ピースボート 570億円「豪華客船」計画が“座礁”
- 企業・経済
- 2019年1月31日
1983年、早稲田大学の学生だった辻元清美氏(現・衆院議員)らが設立し、世界一周旅行を手がけてきたNGO「ピースボート」。同NGOが進めていた「豪華客船」の完成が遅れ、ツアーの受付を中止していることが、「週刊文春」の取材でわかった。
「豪華客船計画」とは、2015年にピースボートが発表した新型クルーズ船「エコシップ」(乗客定員1800人)の造船計画だ。
「『エコシップ』の一番の売りは太陽光発電などで二酸化炭素の排出を約4割軽減できる点にある。570億円という莫大な建造費は、社会問題に熱心な基金や個人の投資やクラウドファンディングで集めると説明していました」(業界関係者)

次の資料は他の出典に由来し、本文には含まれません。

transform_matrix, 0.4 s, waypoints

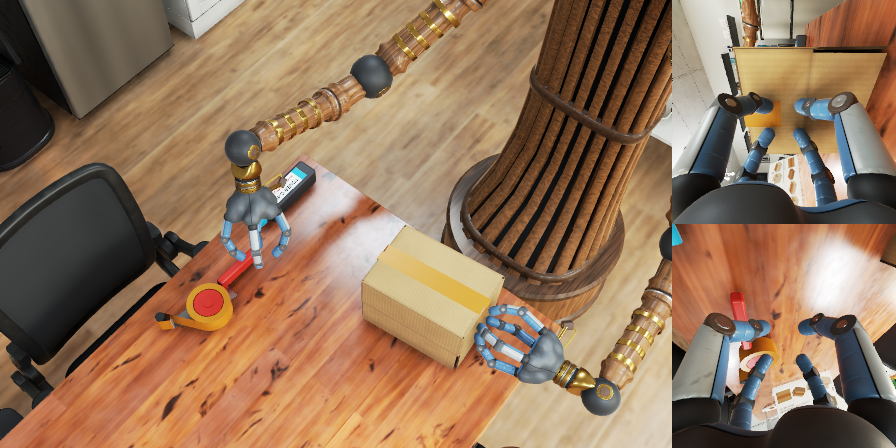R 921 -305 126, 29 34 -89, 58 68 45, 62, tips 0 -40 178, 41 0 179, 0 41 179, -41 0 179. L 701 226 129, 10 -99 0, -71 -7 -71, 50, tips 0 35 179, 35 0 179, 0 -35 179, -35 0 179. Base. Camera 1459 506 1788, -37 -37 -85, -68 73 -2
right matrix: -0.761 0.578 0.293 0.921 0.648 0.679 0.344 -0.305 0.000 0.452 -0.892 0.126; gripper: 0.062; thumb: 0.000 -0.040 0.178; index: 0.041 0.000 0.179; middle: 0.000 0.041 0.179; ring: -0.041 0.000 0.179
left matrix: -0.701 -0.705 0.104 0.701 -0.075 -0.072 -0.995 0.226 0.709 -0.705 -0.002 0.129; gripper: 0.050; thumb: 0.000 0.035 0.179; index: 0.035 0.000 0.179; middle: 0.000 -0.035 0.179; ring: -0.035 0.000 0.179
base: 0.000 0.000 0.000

だが、1月22日、ピースボートの船旅を企画・実施する旅行会社「ジャパングレイス」の公式HPに次の文章が掲載された。
〈エコシップの造船契約を締結しているアークテック造船所より(中略)当初完成予定の2020年3月からは2年遅れとなる2022年3月完成という結論が提示され、その変更を受け入れるしかないとの判断に至りました〉
ピースボートのリピーターの一人は、「週刊文春」の取材に次のように答えた。
「2015年に初めて新造船について知り、すぐに旅行代金140万円を振り込みました。ただ、リピーターにだけ計画を公表したのが不可解でした」
海運・造船専門紙「海事プレス」を発行する海事プレス社元社長の若勢敏美氏が疑問を呈する。
「造船所すら決まっていない段階で乗客からお金を集めており、業界の常識から外れています。そもそも570億円の大金が本当に集まるのか疑問です。すでに発表した3回分の船旅で、予約金はかなりの金額になっているはず。船室のランクによって値段は異なりますが、すでに約50億円が集まっているのではないでしょうか」
ジャパングレイスは次のように回答した。
「昨年半ばから、完成時期に影響が出る可能性が造船所より指摘されましたが、最終的に造船所から間に合わないとの回答が出たため、昨年12月末からは受付をしておりません。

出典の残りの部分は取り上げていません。